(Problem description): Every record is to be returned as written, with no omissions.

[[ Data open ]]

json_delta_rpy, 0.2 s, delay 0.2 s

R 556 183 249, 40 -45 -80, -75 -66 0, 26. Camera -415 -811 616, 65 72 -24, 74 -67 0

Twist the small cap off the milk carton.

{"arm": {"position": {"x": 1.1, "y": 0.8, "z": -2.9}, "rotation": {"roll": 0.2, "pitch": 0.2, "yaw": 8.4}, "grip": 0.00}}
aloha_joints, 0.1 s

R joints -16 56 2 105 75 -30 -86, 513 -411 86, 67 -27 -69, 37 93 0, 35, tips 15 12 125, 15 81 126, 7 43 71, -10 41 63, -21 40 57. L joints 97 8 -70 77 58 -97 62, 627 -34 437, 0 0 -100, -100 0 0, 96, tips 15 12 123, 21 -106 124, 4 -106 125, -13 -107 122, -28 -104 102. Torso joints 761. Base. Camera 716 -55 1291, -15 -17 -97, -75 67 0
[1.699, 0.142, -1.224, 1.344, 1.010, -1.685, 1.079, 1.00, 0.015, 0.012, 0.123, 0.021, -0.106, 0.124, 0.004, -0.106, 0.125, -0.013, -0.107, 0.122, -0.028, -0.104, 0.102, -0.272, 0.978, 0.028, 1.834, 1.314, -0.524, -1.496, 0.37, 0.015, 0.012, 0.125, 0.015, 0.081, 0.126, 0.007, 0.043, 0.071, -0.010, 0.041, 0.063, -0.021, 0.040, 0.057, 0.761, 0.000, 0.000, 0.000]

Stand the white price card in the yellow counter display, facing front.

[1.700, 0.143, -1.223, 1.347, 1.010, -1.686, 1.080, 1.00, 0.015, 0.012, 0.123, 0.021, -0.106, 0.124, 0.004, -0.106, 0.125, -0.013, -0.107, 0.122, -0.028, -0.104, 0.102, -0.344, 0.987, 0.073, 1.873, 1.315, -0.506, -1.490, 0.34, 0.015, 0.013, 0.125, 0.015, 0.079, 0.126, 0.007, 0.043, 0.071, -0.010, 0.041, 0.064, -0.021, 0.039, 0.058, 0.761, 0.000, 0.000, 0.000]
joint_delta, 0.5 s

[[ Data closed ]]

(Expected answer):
json_delta_rpy, 0.2 s, delay 0.2 s

R 556 183 249, 40 -45 -80, -75 -66 0, 26. Camera -415 -811 616, 65 72 -24, 74 -67 0

Twist the small cap off the milk carton.

{"arm": {"position": {"x": 1.1, "y": 0.8, "z": -2.9}, "rotation": {"roll": 0.2, "pitch": 0.2, "yaw": 8.4}, "grip": 0.00}}
aloha_joints, 0.1 s

R joints -16 56 2 105 75 -30 -86, 513 -411 86, 67 -27 -69, 37 93 0, 35, tips 15 12 125, 15 81 126, 7 43 71, -10 41 63, -21 40 57. L joints 97 8 -70 77 58 -97 62, 627 -34 437, 0 0 -100, -100 0 0, 96, tips 15 12 123, 21 -106 124, 4 -106 125, -13 -107 122, -28 -104 102. Torso joints 761. Base. Camera 716 -55 1291, -15 -17 -97, -75 67 0
[1.699, 0.142, -1.224, 1.344, 1.010, -1.685, 1.079, 1.00, 0.015, 0.012, 0.123, 0.021, -0.106, 0.124, 0.004, -0.106, 0.125, -0.013, -0.107, 0.122, -0.028, -0.104, 0.102, -0.272, 0.978, 0.028, 1.834, 1.314, -0.524, -1.496, 0.37, 0.015, 0.012, 0.125, 0.015, 0.081, 0.126, 0.007, 0.043, 0.071, -0.010, 0.041, 0.063, -0.021, 0.040, 0.057, 0.761, 0.000, 0.000, 0.000]

Stand the white price card in the yellow counter display, facing front.

[1.700, 0.143, -1.223, 1.347, 1.010, -1.686, 1.080, 1.00, 0.015, 0.012, 0.123, 0.021, -0.106, 0.124, 0.004, -0.106, 0.125, -0.013, -0.107, 0.122, -0.028, -0.104, 0.102, -0.344, 0.987, 0.073, 1.873, 1.315, -0.506, -1.490, 0.34, 0.015, 0.013, 0.125, 0.015, 0.079, 0.126, 0.007, 0.043, 0.071, -0.010, 0.041, 0.064, -0.021, 0.039, 0.058, 0.761, 0.000, 0.000, 0.000]
joint_delta, 0.5 s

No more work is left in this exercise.